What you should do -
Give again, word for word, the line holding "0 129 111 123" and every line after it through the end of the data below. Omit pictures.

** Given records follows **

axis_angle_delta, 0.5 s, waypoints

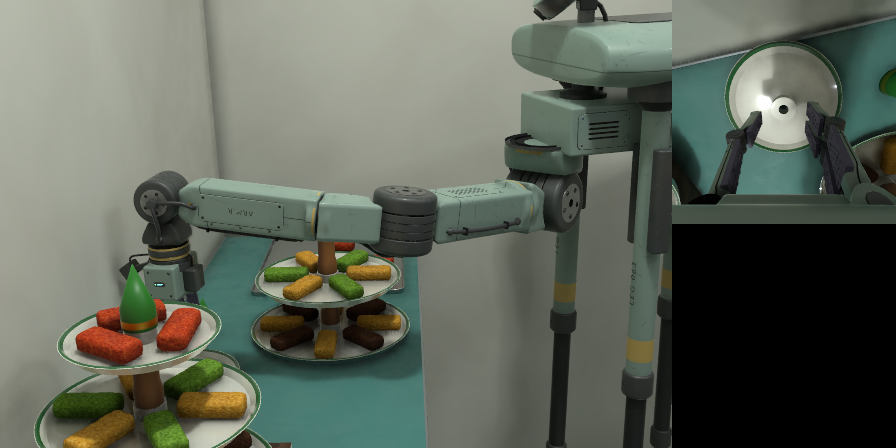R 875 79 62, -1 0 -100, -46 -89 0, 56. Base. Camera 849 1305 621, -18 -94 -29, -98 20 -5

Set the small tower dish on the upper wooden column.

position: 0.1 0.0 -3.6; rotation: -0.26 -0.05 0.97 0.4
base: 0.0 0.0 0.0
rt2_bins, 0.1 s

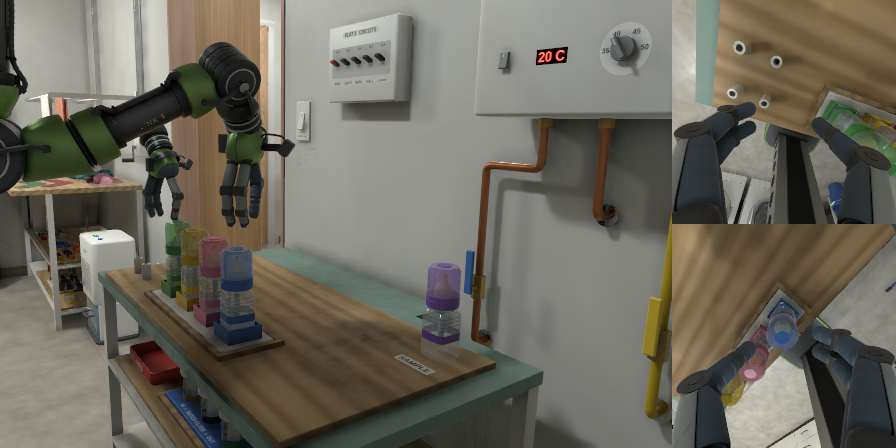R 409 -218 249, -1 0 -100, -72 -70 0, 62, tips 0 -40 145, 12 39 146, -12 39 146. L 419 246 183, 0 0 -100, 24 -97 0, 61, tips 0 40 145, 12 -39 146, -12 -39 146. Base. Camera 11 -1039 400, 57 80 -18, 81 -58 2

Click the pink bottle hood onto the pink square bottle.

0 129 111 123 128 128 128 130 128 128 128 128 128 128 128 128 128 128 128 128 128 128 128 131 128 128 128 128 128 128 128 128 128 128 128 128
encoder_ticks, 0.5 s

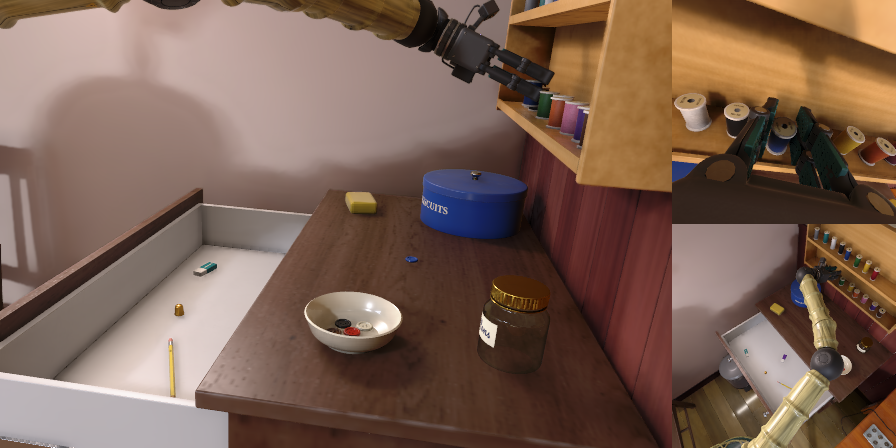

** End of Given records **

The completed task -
0 129 111 123 128 128 128 130 128 128 128 128 128 128 128 128 128 128 128 128 128 128 128 131 128 128 128 128 128 128 128 128 128 128 128 128
encoder_ticks, 0.5 s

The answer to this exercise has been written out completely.